Republicans in the US Congress and others in the party are apparently concerned that President Donald Trump, or perhaps voters besotted with the president, will target them should they oppose him. The truth is Trump has yet to demonstrate any kind of impressive capacity for inflicting political damage.
Oh, yes, Trump is clearly capable of tweeting all sorts of nasty things about those he considers his enemies. He won‘t address their arguments; he’ll level petty, personal attacks. No doubt those aren‘t any fun to deal with.
And yet, where’s the evidence of serious political damage, either from Trump attacks or from Trump voters rallying to their hero?

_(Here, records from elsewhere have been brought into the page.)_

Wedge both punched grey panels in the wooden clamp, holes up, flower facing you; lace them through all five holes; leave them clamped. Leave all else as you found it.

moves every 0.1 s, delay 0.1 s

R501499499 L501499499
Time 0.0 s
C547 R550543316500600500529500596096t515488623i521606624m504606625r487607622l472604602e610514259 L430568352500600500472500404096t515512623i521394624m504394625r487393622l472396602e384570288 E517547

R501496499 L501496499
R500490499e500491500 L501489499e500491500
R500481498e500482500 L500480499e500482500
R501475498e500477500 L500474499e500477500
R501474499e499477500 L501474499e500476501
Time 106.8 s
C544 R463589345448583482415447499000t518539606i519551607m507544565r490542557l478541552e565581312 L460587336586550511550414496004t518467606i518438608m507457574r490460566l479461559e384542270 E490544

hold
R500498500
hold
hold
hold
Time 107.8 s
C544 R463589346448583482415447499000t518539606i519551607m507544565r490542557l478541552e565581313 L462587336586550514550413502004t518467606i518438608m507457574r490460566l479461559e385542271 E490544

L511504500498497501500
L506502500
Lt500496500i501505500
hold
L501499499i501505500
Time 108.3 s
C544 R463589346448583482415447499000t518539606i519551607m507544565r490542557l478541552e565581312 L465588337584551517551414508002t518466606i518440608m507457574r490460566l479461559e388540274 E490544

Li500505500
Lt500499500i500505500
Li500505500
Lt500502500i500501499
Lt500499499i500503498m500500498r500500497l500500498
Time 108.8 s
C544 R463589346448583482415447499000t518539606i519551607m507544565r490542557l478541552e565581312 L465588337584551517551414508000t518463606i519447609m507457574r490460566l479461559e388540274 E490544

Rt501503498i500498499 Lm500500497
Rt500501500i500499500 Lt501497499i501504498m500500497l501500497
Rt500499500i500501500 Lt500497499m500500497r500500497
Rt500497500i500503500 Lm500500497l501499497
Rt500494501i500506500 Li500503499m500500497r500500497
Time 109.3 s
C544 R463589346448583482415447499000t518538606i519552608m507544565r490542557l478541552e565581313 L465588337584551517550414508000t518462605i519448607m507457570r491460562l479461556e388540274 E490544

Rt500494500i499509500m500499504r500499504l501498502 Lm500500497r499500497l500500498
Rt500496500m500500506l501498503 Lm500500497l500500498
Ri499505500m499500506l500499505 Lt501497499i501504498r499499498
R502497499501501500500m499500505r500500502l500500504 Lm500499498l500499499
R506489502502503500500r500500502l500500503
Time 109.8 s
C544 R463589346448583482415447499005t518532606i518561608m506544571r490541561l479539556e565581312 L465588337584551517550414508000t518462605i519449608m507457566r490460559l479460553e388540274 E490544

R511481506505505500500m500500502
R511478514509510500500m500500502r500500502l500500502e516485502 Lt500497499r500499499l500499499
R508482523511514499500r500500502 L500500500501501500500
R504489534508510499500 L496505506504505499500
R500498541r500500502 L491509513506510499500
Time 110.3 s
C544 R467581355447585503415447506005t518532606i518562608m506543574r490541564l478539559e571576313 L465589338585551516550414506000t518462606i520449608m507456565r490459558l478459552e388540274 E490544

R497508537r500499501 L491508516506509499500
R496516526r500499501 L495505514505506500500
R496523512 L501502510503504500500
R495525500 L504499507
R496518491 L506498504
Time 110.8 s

Take, for example, Marco Rubio. The Florida senator took the full brunt of Trump's attacks last year during the presidential nomination contest. Even if we accept that Trump’s attacks are what sunk Rubio‘s campaign, where is the long-term damage? Republicans begged him to run for re-election after he had previously said he would never do it. The party’s voters in Florida rewarded him with an easy nomination, and he then crushed his Democratic opponent in the general election. He does still seem to attract an outsized amount of ridicule from some in the media, but a lot of that preceded Trump‘s attacks.
And that’s the general pattern. Yes, Trump did, as he constantly reminds us (and himself), defeat over a dozen candidates for the Republican nomination. Even if you give Trump full credit for that -- and the truth is that most of those “he” defeated actually knocked each other out or self-sabotaged -- none of them with the possible exception of Jeb Bush was really damaged by the experience. Most of them had little political standing before the 2016 election cycle, so they‘re no worse off now. Sens. Rand Paul, Lindsey Graham and Ted Cruz, like Rubio, emerged just as strong after the campaign as they had been going in. It’s not even clear that they‘ve lost popularity nationally (none of them have been polled recently), let alone endangered their Senate seats or effectiveness in that chamber.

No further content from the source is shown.